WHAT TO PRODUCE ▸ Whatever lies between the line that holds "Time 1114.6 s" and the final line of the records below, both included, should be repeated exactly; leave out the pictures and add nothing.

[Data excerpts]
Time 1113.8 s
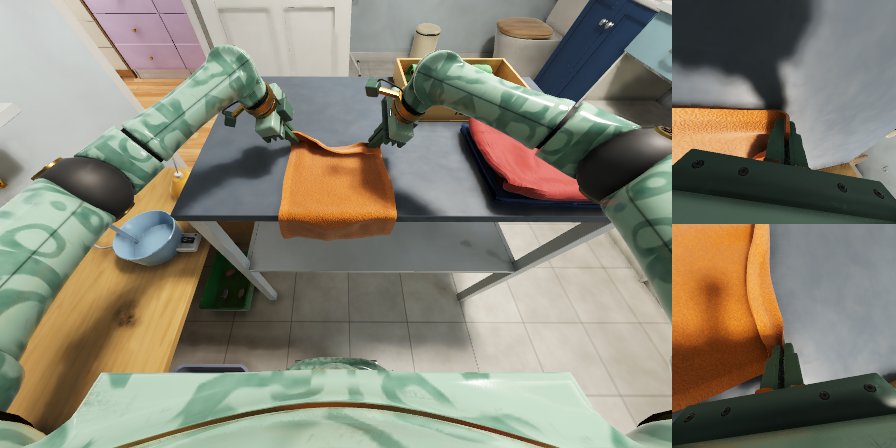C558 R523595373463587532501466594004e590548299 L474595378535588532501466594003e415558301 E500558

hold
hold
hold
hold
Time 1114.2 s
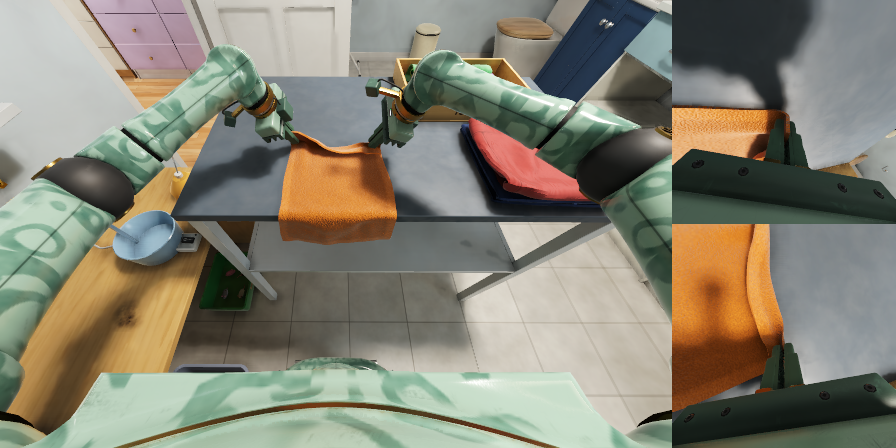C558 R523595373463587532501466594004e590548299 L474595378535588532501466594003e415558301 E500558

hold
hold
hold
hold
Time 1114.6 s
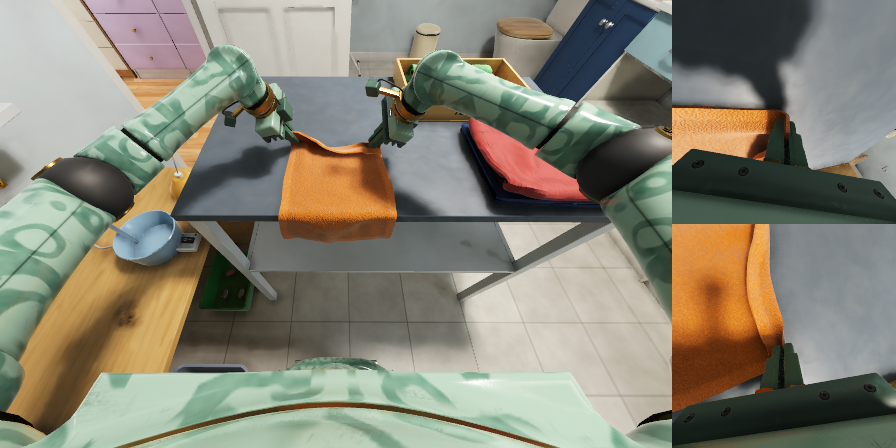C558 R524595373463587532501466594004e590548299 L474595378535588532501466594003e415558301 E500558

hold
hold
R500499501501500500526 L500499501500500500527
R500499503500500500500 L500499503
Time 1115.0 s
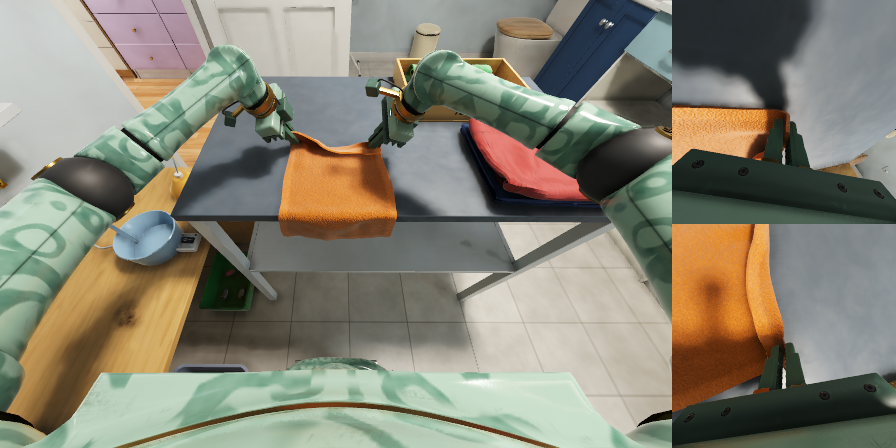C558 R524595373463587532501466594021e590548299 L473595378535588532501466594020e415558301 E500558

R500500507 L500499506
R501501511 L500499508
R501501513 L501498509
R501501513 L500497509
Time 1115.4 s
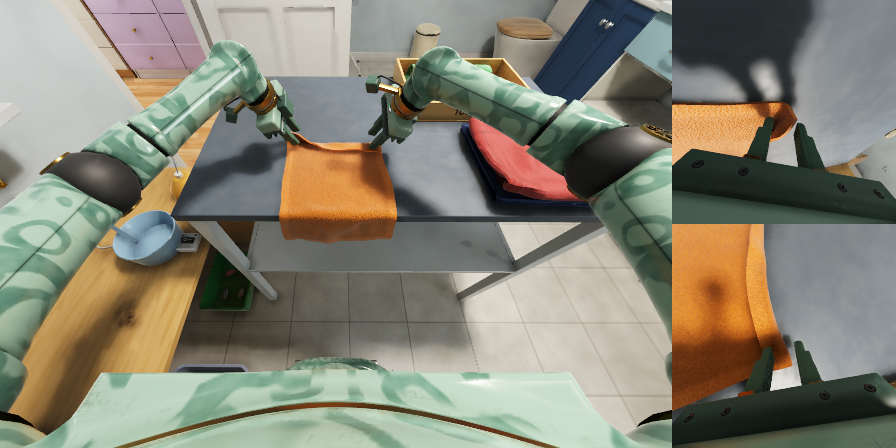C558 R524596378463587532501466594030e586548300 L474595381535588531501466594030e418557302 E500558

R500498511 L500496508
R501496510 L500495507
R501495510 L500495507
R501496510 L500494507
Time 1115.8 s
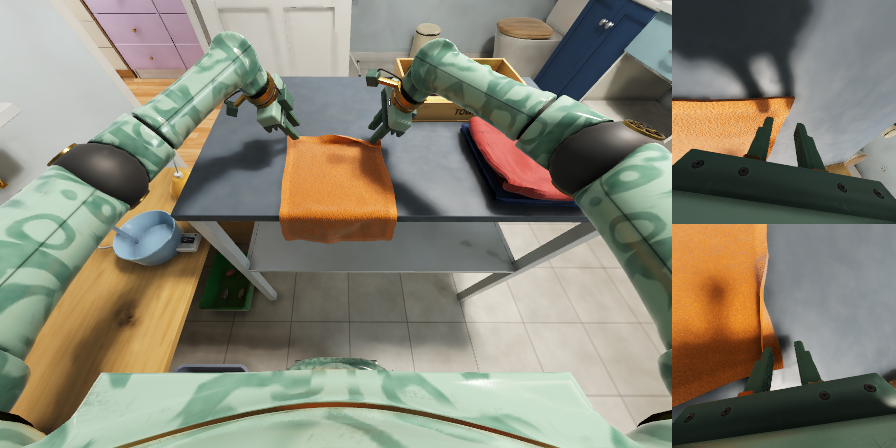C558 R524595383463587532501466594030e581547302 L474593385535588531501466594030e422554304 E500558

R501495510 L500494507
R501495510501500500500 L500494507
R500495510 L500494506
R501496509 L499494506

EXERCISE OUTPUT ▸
Time 1114.6 s
C558 R524595373463587532501466594004e590548299 L474595378535588532501466594003e415558301 E500558

hold
hold
R500499501501500500526 L500499501500500500527
R500499503500500500500 L500499503
Time 1115.0 s
C558 R524595373463587532501466594021e590548299 L473595378535588532501466594020e415558301 E500558

R500500507 L500499506
R501501511 L500499508
R501501513 L501498509
R501501513 L500497509
Time 1115.4 s
C558 R524596378463587532501466594030e586548300 L474595381535588531501466594030e418557302 E500558

R500498511 L500496508
R501496510 L500495507
R501495510 L500495507
R501496510 L500494507
Time 1115.8 s
C558 R524595383463587532501466594030e581547302 L474593385535588531501466594030e422554304 E500558

R501495510 L500494507
R501495510501500500500 L500494507
R500495510 L500494506
R501496509 L499494506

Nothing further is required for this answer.